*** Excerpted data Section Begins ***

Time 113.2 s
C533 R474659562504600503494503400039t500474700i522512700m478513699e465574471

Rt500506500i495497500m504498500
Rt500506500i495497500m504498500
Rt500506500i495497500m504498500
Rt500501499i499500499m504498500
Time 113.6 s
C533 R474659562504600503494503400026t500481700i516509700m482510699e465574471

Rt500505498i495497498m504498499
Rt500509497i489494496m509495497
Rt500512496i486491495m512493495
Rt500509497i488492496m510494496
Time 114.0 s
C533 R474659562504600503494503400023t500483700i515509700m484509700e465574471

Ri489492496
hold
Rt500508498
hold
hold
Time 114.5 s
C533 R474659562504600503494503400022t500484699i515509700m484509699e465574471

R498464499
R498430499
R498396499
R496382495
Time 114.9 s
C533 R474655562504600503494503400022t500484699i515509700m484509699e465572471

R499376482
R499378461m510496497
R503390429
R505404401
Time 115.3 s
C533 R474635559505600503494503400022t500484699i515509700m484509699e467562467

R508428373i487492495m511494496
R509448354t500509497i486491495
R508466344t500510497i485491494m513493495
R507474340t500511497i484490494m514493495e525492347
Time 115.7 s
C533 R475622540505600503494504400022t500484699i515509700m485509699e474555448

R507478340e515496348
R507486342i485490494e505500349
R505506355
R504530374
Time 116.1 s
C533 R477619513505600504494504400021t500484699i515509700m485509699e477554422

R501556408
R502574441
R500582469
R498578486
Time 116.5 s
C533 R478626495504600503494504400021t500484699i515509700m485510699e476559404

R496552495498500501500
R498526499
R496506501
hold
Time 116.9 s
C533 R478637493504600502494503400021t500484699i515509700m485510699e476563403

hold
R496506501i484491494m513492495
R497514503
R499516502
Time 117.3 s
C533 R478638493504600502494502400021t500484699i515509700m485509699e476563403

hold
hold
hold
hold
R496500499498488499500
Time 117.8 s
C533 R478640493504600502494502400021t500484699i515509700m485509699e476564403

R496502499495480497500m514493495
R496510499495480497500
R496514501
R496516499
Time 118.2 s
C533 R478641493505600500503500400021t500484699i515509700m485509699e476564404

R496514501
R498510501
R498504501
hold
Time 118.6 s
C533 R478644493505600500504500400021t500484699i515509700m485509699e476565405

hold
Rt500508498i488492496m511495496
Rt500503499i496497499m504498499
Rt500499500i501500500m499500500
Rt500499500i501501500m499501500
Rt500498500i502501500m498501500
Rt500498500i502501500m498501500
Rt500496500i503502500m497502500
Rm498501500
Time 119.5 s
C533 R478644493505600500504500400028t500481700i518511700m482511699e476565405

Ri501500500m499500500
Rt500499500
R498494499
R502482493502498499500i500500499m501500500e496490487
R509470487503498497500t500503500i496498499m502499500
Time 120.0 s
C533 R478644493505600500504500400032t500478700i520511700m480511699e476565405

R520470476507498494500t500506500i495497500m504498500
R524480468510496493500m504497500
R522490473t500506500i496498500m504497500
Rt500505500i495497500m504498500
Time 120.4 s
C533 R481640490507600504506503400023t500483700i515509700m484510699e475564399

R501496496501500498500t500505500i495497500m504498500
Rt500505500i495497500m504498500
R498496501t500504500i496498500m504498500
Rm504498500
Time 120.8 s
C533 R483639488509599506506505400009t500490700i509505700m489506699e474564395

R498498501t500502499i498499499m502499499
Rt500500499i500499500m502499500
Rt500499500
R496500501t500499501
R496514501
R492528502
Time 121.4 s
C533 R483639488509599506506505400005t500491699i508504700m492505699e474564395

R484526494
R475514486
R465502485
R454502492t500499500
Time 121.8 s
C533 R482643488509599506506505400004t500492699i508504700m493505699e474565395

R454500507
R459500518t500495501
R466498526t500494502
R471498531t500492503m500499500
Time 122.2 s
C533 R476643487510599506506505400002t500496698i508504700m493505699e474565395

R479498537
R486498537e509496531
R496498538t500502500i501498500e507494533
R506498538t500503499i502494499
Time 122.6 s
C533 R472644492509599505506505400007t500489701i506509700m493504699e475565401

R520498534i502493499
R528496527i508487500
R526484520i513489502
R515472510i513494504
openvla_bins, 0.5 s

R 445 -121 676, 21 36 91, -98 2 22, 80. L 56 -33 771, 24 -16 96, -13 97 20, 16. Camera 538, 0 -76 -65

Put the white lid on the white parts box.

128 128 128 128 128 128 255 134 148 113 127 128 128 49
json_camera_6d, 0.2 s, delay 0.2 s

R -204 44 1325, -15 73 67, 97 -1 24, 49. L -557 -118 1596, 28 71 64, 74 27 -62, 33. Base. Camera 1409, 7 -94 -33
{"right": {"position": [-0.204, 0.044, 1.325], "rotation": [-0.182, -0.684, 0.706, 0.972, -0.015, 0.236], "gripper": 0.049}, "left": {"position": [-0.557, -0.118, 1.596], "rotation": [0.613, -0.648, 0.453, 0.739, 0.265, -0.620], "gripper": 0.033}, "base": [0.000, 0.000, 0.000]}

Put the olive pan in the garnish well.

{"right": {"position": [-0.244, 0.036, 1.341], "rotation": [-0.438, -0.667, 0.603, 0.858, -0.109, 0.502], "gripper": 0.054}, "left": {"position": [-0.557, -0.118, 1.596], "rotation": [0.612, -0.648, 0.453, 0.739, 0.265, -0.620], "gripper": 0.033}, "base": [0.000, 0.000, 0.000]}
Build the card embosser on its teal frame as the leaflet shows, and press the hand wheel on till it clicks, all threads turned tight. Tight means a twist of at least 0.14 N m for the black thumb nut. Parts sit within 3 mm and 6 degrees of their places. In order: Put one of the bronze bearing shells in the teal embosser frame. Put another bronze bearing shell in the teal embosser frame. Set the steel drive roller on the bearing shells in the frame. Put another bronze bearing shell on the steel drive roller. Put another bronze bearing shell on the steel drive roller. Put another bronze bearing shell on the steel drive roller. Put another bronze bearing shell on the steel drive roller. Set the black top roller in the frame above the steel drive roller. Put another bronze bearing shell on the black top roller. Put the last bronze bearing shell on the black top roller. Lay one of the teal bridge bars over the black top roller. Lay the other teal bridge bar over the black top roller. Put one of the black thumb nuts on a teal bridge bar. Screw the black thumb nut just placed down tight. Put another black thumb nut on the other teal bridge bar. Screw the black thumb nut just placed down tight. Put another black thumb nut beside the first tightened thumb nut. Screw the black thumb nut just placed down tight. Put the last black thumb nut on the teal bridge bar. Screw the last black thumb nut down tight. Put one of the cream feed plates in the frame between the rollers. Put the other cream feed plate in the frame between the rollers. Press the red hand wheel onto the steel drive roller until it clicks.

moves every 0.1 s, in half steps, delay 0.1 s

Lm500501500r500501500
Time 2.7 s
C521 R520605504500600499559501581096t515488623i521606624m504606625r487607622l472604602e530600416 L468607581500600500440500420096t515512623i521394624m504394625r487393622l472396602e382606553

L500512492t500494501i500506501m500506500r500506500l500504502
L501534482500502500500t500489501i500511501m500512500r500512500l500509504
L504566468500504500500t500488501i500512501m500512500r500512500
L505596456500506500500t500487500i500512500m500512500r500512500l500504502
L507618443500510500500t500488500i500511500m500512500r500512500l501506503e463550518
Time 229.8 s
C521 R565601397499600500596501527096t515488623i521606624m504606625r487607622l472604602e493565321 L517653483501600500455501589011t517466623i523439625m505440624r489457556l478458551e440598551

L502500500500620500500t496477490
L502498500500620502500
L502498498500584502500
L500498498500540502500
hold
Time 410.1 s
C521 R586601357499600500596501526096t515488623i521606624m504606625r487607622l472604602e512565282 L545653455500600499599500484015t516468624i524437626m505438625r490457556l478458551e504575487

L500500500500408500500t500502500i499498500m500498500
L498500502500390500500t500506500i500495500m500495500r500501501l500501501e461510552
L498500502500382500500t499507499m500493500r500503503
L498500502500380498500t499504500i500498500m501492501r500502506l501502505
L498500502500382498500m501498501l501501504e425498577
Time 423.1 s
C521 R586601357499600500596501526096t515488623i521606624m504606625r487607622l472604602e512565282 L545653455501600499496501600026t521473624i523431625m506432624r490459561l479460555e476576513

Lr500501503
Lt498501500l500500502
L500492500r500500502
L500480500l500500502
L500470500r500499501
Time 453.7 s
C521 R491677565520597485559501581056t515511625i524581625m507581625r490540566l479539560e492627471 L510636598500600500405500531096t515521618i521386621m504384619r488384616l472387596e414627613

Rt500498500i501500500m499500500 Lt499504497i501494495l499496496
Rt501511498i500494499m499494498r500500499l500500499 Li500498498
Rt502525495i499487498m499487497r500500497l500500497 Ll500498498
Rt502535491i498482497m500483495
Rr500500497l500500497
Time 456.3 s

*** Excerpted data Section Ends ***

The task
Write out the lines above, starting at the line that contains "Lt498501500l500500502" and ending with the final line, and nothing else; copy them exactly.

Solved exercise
Lt498501500l500500502
L500492500r500500502
L500480500l500500502
L500470500r500499501
Time 453.7 s
C521 R491677565520597485559501581056t515511625i524581625m507581625r490540566l479539560e492627471 L510636598500600500405500531096t515521618i521386621m504384619r488384616l472387596e414627613

Rt500498500i501500500m499500500 Lt499504497i501494495l499496496
Rt501511498i500494499m499494498r500500499l500500499 Li500498498
Rt502525495i499487498m499487497r500500497l500500497 Ll500498498
Rt502535491i498482497m500483495
Rr500500497l500500497
Time 456.3 s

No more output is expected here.